7. En troisième lieu, si la société Danton Exotic fait valoir qu'elle avait pu croire que le salarié qui était dépourvu de titre l'autorisant à travailler en France était en situation régulière lorsqu'elle l'avait recruté, puisqu'il disposait d'un numéro de sécurité sociale et qu'elle avait d'ailleurs rempli les obligations déclaratives à son égard, elle ne peut être considérée comme étant de bonne foi dès lors qu'elle n'avait pas procédé aux vérifications prescrites par l'article L. 5221-8 du code du travail lors du recrutement d'un ressortissant de nationalité étrangère. Par ailleurs, si la société Danton Exotic fait valoir l'atteinte considérable que porte la mesure de fermeture administrative à sa situation économique et financière, elle ne produit, dans le cadre de la présente instance, aucune pièce de nature à justifier ses affirmations. En revanche, si le préfet remet en cause les affirmations de la société Danton Exotic, selon lesquelles les deux salariés qui n'avaient pas fait l'objet d'une déclaration préalable à l'embauche lors des opérations de contrôle avaient été recrutés le matin même en raison d'un besoin urgent de main-d'œuvre, ce qui implique que le non-respect des obligations déclaratives a duré très peu de temps puisque les formalités ont été accomplies par le comptable à la mi-journée, il n'établit pas que ces salariés auraient été recrutés antérieurement au jour des opérations de contrôle. Dans le même sens, la proportion de salariés recrutés en méconnaissance de la législation du travail est relativement limitée puisque cela n'en concerne trois sur un total de vingt-et-un salariés et la société Danton Exotic n'avait jusqu'alors jamais fait l'objet d'une sanction de fermeture administrative. Dans ces conditions, la société requérante est fondée à soutenir que la sanction attaquée revêt un caractère disproportionné en tant qu'elle excède trente jours.

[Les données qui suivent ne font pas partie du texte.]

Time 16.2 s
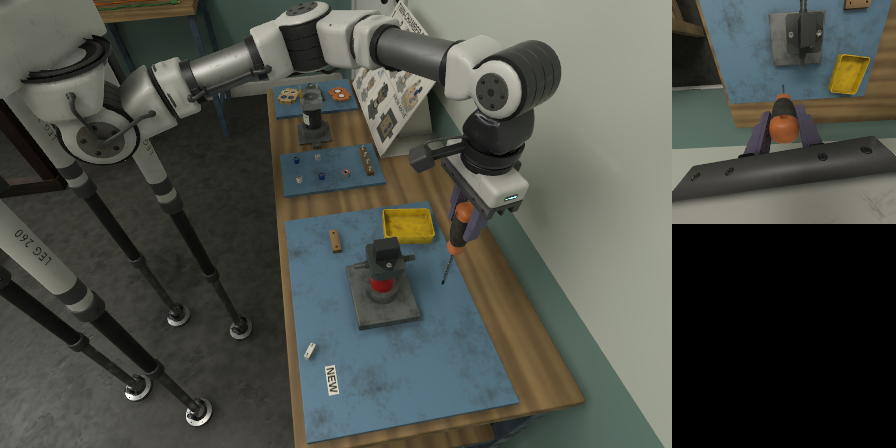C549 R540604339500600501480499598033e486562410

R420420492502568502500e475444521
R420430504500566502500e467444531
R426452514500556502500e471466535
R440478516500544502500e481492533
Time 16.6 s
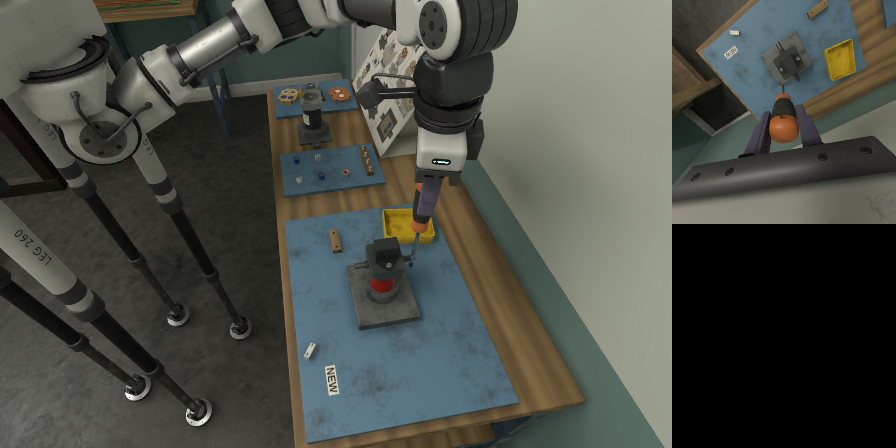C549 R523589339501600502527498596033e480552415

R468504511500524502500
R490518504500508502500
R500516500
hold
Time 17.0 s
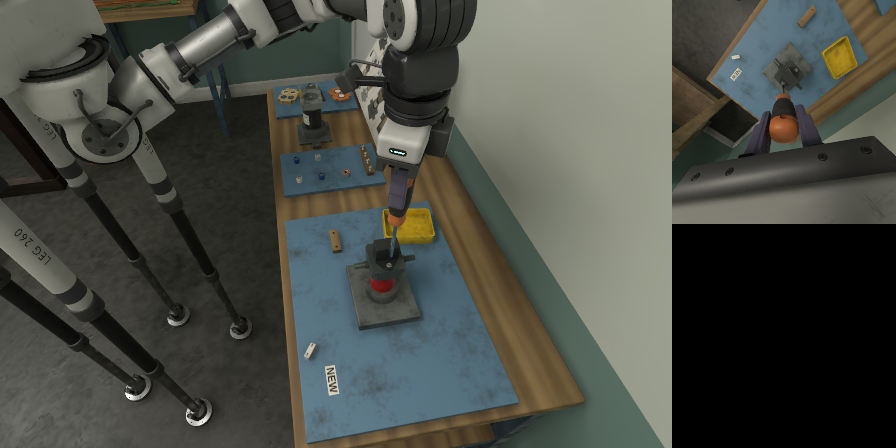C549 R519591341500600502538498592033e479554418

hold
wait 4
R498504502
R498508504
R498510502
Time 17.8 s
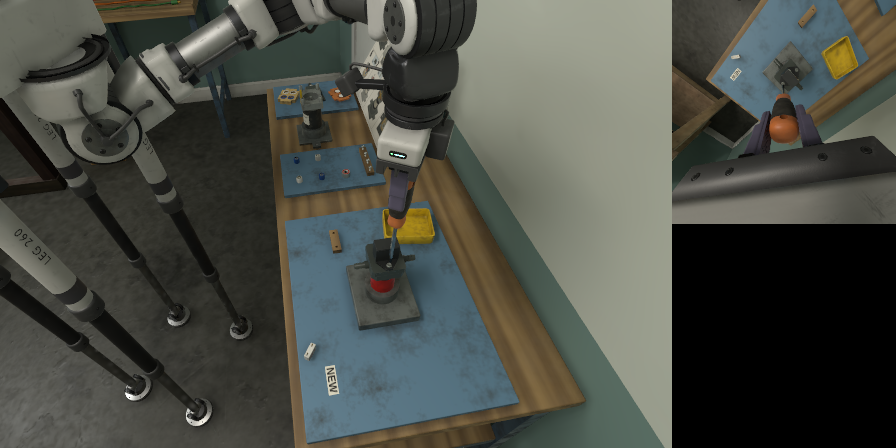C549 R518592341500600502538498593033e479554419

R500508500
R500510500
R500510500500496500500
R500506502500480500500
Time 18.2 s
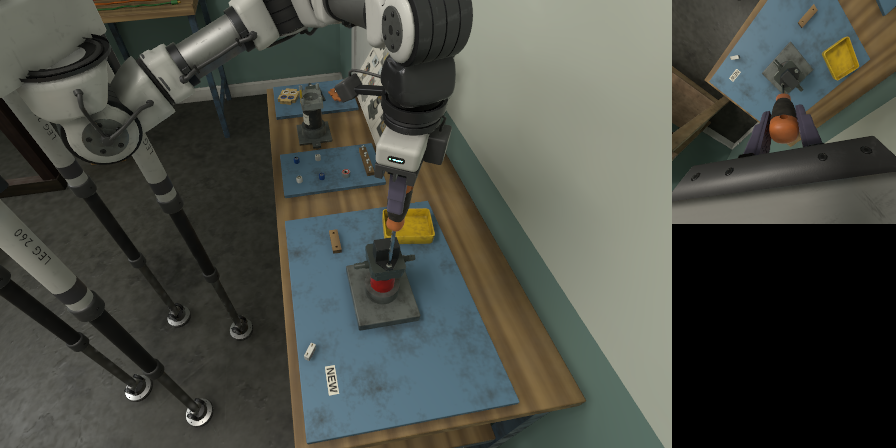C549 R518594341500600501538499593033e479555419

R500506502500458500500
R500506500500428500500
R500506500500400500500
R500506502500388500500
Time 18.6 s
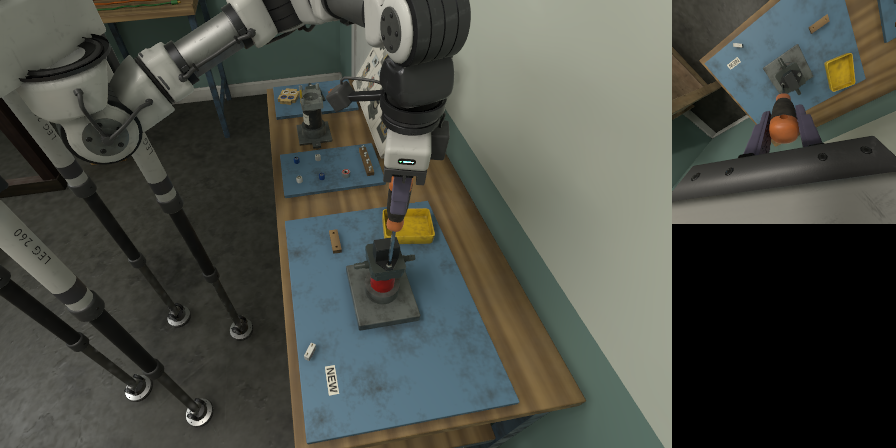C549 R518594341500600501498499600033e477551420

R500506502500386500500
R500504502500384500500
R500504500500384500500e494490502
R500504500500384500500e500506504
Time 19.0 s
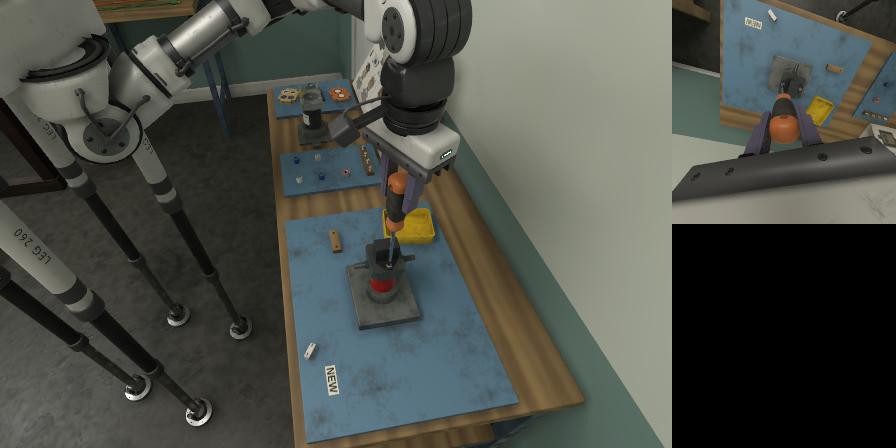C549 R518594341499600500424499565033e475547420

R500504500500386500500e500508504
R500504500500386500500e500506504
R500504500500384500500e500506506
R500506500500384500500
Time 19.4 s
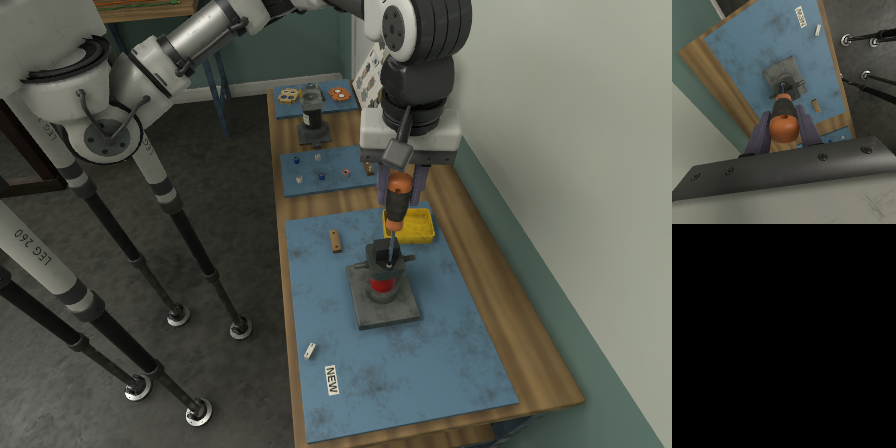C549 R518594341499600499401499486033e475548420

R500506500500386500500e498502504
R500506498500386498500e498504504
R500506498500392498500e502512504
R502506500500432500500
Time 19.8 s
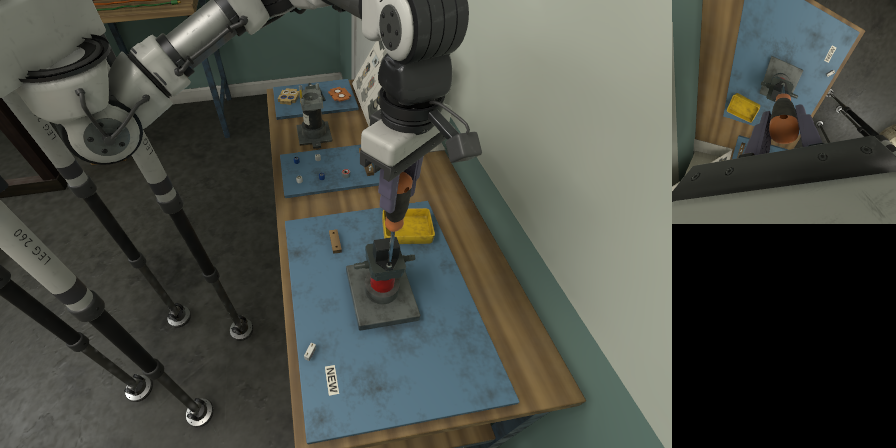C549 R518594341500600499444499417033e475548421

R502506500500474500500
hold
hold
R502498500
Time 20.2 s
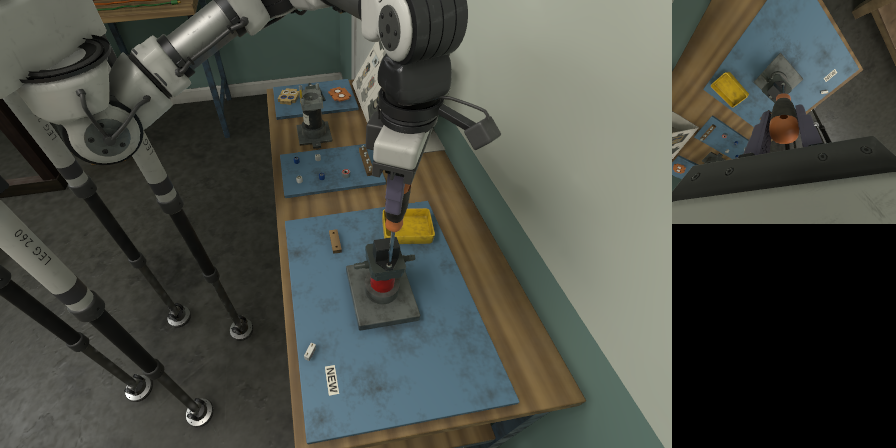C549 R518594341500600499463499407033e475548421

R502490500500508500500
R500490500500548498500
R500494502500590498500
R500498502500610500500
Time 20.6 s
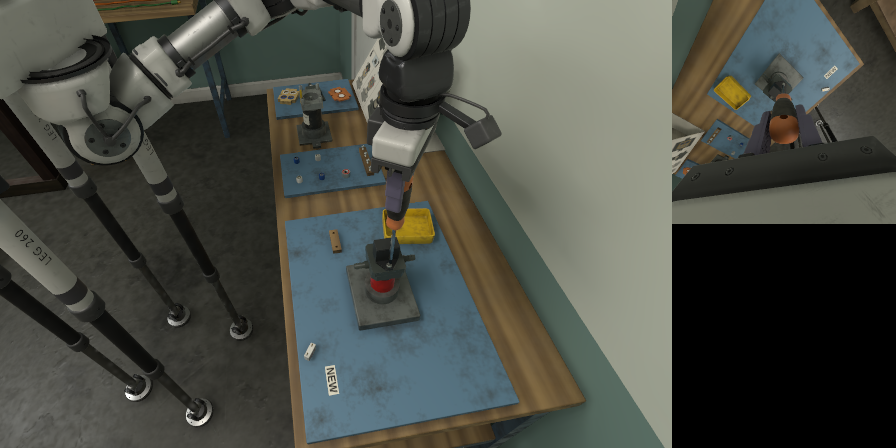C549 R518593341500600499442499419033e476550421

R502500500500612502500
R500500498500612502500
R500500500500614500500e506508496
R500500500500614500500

8. Il résulte de ce qui précède que l'arrêté du préfet de la Seine-Saint-Denis du 2 juin 2021, modifié par l'arrêté du 19 août 2021, doit être annulé en tant qu'il prononce une fermeture administrative temporaire supérieure à 30 jours.

Sur les frais d'instance :

9. Il y a lieu de mettre à la charge de l'Etat, partie perdante, une somme de 1 200 euros en application de l'article L. 761-1 du code de justice administrative.

D E C I D E :

Article 1er : Il n'y a pas lieu de statuer sur les conclusions à fin d'annulation de la requête en tant qu'elles portent sur un quantum de sanction excédant quarante jours.

Article 2 : L'arrêté du préfet de la Seine-Saint-Denis du 2 juin 2021 modifié par l'arrêté du 19 juin 2021 est annulé en tant qu'il prononce une fermeture administrative temporaire supérieure à trente jours.

Article 3 : L'Etat versera à la société Danton Exotic la somme de 1 200 euros au titre de l'article L. 761-1 du code de justice administrative.

Article 4 : Le présent jugement sera notifié à la société à responsabilité limitée (SARL) Danton Exotic et au ministre de l'intérieur et des outre-mer.

Délibéré après l'audience du 20 mars 2023, à laquelle siégeaient :

- M. Hoffmann, président,

- M. Marias, premier conseiller,

- Mme Parent, première conseillère.

Rendu public par mise à disposition au greffe le 3 avril 2023.

La rapporteure,

Le président du tribunal,

M. AM. B La greffière,

A. Macaronus

La République mande et ordonne au ministre de l'intérieur et des outre-mer en ce qui le concerne et à tous commissaires de justice à ce requis en ce qui concerne les voies de droit commun, contre les parties privées, de pourvoir à l'exécution de la présente décision.